Últimamente se han oído voces de indignación por el hecho de que algunos medios de comunicación de aquí dedican más tiempo y lugares relevantes a hechos fuera del propio espacio catalán de comunicación que se pueden considerar secundarios, que a los que pertenecen de manera más directa y que por ello serían más relevantes. Dos casos de la semana pasada: la absolución de Tamara Carrasco -con tratamientos diferenciados cuando fue detenida allí y absuelta aquí- o la indiferencia ante la rueda de prensa de los últimos tres presidentes de la Generalitat en Perpinyà comparada con la crónica del enésimo pique entre gobiernos en Madrid por Covid-19. Se trata de un viejo debate sobre el grado de dependencia comunicativa tanto en relación a sesgos ideológicos o políticos como, en este caso, de carácter nacional.

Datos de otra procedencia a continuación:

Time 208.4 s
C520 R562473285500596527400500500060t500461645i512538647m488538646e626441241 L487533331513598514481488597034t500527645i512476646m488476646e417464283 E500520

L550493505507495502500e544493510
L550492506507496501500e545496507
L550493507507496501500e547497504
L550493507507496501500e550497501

Esta dependencia alcanza a todas las rutinas comunicativas, como el recurso a analistas de fuera del propio territorio de referencia del medio pero que, significativamente, nunca traspasan las fronteras del Estado del que se es cautivo mentalmente. Pongamos el ejemplo del Covid-19: ¿cuántos dirigentes políticos o epidemiólogos expertos franceses, ingleses, escoceses o suecos se han podido escuchar en relación con todos los españoles que han sido invitados a nuestros medios? Un hecho extensivo tanto a la información como a la opinión y, claro, al entretenimiento y al humor. Y es que la comunicación sí entiende de territorios, y los consolida y deshace incluso. No sólo porque los medios tienen un alcance territorial de difusión que define un nosotros y un aquí, sino porque ellos mismos, por exclusión, indican los límites o los desdibujan.

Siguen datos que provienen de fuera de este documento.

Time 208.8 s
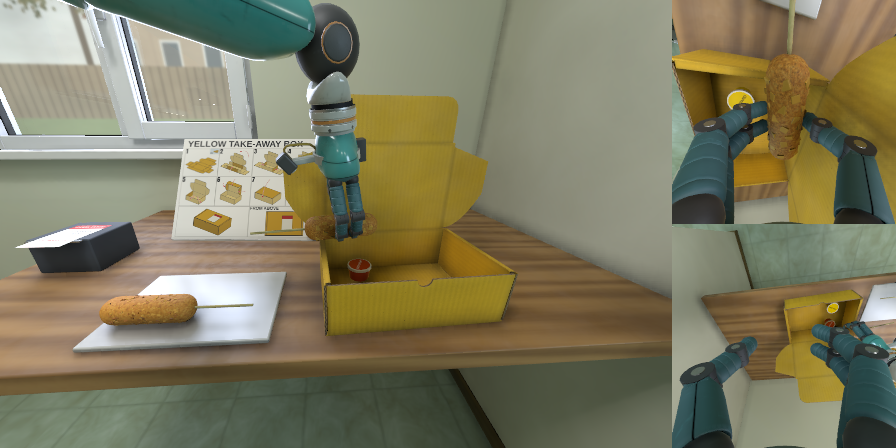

Hay varias maneras de observar hasta dónde llega la capacidad del Estado de colonizar sus territorios. Son procesos complejos poco transparentes que se mueven en un plano no consciente y que no siempre son producto de una acción calculada sino resultado de la misma dominación objetiva de la colonia por parte de su metrópoli. Podríamos hablar de los mecanismos de la violencia simbólica, tan bien estudiados por Pierre Bourdieu, como también, en el caso concreto de la comunicación, de la llamada ‘agenda setting’, con la que Maxwell McCombs mostró la capacidad de los medios para fabricar opinión pública decidiendo qué es relevante y qué secundario, es decir, influyendo no tanto sobre cómo se debe pensar como sobre qué pensar.

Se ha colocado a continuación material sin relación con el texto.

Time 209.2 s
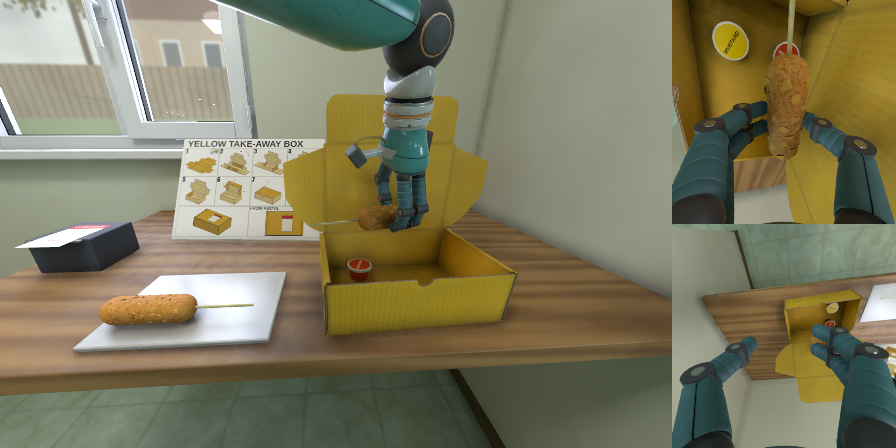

Para los catalanes, en particular, la dimensión sociolingüística de la dominación colonial es fundamental, tanto por la fuerte presión lingüicidia de un Estado alérgico a la diversidad, como por la capacidad histórica de resistir al mismo. También es determinante la estructura territorial de los poderes políticos, económicos o culturales y académicos. ¿Qué da más recursos públicos a un partido político catalán: doce diputados en el Parlamento de Cataluña o dos en el Congreso de Diputados? ¿Y hay que recordar las razones de la deslocalización de empresas a la capital del Estado para estar más cerca de donde se toman las grandes decisiones? ¿O cuáles no deben ser las elecciones temáticas y la lengua de investigación de un profesor universitario cuando inicia su carrera y sabe que sus méritos serán juzgados por un tribunal con catedráticos españoles, con muchas probabilidades de que sean tan grandes científicos como indiscutibles patriotas? Y más: ¿a qué sueldo puede aspirar un comunicador en un medio catalán y en uno español?
Todo ello explica la dinámica de descentramiento espacial al que se traslada el eje de referencia fuera de su propio centro y, como en mecánica, produce un movimiento excéntrico, oscilante e irreversible. La pregunta es si el actual clima de represión en que vivimos desde la aplicación del artículo 155 ha acentuado dramáticamente esta excentricidad que ya estaba implícita en el mismo autonomismo. Una excentricidad que, quizá con efectos transitorios o definitivos, crea un pseudoentorno -como diría Walter Lippmann-, altamente españolizado y españolizador. Se puede investigar, pero de entrada la hipótesis es que sí.